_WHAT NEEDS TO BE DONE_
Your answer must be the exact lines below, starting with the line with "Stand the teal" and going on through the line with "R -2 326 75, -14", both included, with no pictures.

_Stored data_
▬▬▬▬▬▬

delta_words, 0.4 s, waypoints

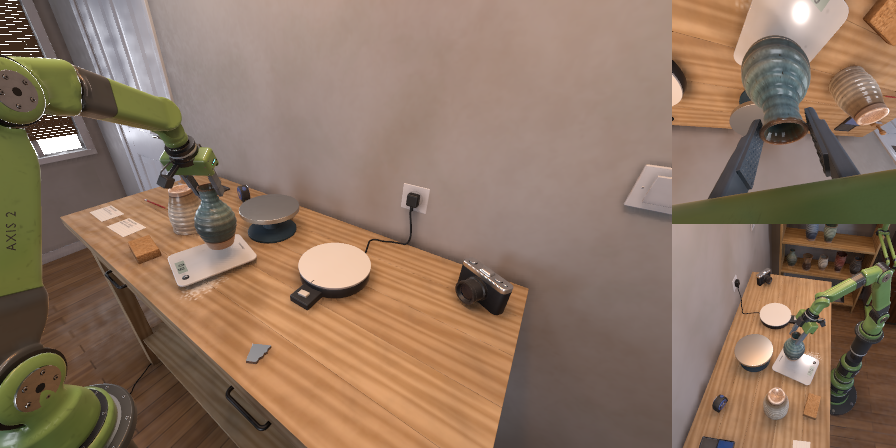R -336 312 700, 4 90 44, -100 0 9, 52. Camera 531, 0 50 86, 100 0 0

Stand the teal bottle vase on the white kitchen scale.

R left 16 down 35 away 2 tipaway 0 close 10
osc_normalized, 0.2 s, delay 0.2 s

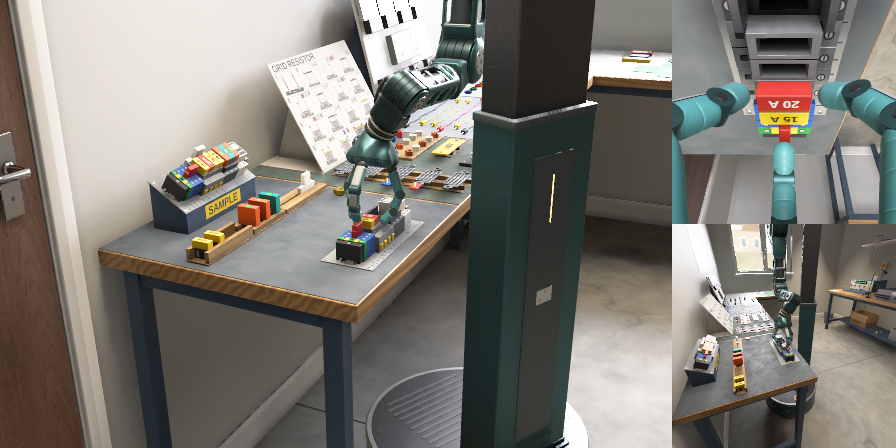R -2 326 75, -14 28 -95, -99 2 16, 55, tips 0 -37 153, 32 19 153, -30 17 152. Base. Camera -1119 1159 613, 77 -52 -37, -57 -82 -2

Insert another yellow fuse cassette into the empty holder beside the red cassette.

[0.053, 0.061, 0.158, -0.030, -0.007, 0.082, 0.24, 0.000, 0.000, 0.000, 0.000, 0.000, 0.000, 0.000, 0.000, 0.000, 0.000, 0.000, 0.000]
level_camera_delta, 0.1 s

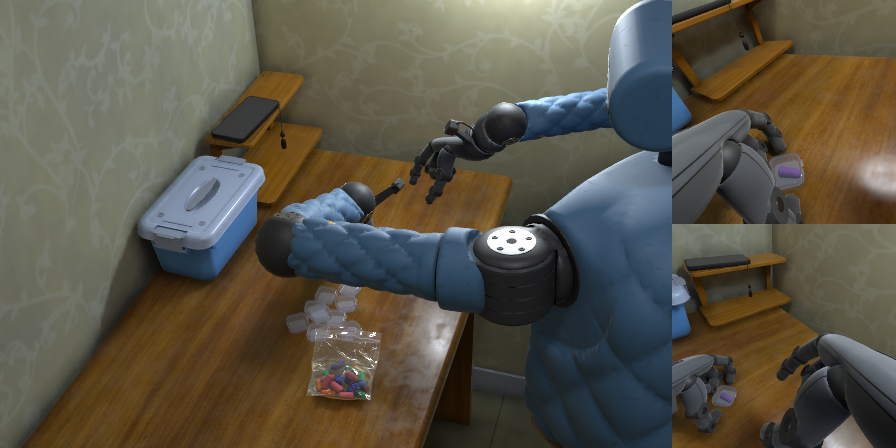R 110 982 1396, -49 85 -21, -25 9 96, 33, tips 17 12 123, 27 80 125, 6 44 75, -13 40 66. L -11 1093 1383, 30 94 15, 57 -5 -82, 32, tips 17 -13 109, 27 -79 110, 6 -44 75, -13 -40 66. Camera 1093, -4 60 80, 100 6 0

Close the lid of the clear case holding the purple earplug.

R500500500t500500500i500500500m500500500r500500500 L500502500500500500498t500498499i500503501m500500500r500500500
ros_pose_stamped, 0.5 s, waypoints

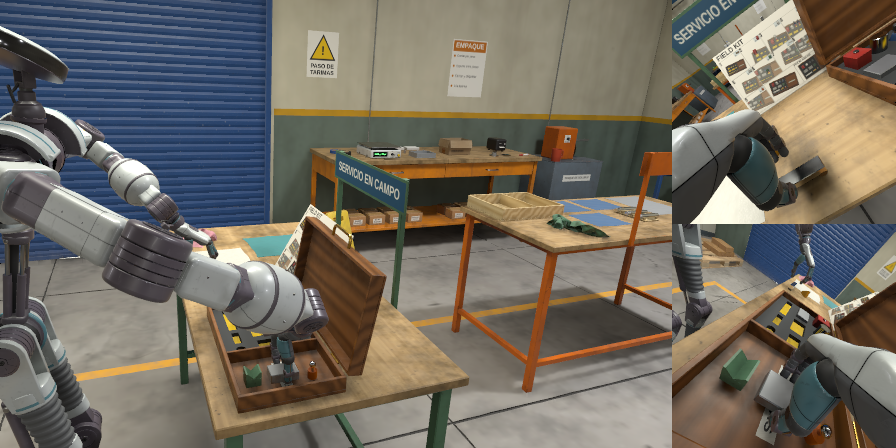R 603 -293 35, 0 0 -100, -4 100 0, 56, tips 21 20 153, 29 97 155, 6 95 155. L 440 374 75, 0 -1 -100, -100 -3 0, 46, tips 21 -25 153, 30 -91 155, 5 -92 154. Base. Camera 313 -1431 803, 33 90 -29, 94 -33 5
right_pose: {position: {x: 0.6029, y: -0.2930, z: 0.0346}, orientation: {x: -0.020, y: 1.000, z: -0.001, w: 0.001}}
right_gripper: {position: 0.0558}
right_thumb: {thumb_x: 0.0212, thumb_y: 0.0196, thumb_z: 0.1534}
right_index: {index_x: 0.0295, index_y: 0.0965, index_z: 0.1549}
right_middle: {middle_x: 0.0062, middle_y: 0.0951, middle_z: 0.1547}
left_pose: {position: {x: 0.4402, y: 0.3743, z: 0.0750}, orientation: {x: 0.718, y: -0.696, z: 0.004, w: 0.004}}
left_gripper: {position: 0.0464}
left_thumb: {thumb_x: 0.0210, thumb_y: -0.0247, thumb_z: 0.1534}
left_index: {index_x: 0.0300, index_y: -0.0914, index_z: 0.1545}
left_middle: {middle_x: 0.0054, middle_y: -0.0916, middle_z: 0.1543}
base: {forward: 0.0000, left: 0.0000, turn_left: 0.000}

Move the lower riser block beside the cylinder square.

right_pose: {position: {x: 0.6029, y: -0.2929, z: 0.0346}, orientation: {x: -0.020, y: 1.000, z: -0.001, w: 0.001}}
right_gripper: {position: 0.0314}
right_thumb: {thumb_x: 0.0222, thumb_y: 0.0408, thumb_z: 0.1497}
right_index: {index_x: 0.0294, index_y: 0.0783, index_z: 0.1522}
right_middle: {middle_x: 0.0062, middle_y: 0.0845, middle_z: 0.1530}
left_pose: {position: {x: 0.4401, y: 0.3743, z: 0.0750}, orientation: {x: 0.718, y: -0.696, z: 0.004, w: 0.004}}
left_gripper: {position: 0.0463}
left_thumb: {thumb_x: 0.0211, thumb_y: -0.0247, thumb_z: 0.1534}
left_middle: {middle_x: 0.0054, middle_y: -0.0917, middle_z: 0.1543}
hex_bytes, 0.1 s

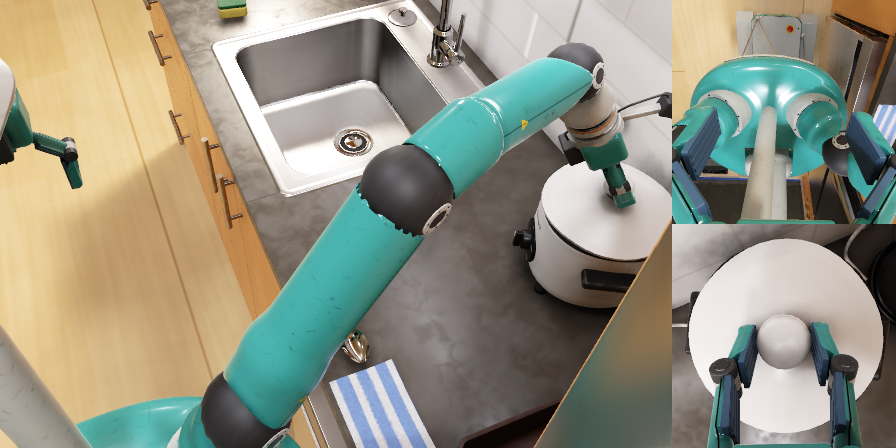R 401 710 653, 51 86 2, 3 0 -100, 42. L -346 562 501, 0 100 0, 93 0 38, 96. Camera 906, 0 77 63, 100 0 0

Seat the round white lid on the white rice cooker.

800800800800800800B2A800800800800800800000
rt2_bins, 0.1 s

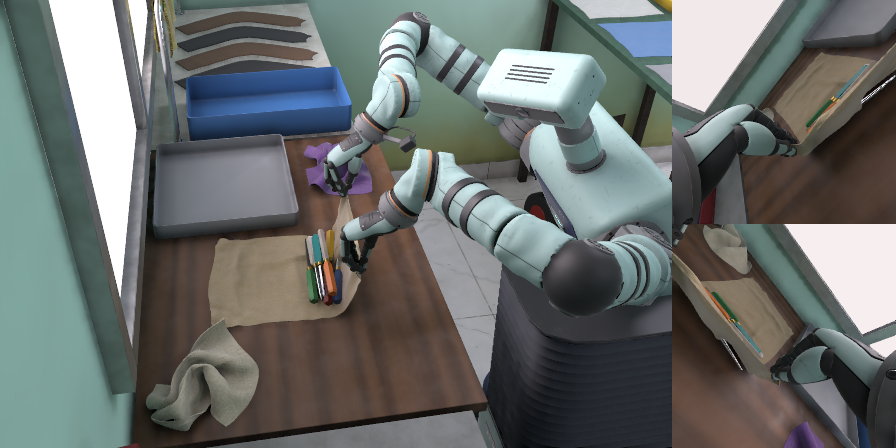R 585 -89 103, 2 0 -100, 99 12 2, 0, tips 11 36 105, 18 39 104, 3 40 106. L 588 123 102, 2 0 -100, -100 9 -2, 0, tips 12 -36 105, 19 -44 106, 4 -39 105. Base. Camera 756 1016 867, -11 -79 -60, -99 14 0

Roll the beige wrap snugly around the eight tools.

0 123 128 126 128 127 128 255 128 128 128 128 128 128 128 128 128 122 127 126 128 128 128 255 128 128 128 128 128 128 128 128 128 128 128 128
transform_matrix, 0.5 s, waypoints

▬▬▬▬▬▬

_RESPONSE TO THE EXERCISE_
Stand the teal bottle vase on the white kitchen scale.

R left 16 down 35 away 2 tipaway 0 close 10
osc_normalized, 0.2 s, delay 0.2 s

R -2 326 75, -14 28 -95, -99 2 16, 55, tips 0 -37 153, 32 19 153, -30 17 152. Base. Camera -1119 1159 613, 77 -52 -37, -57 -82 -2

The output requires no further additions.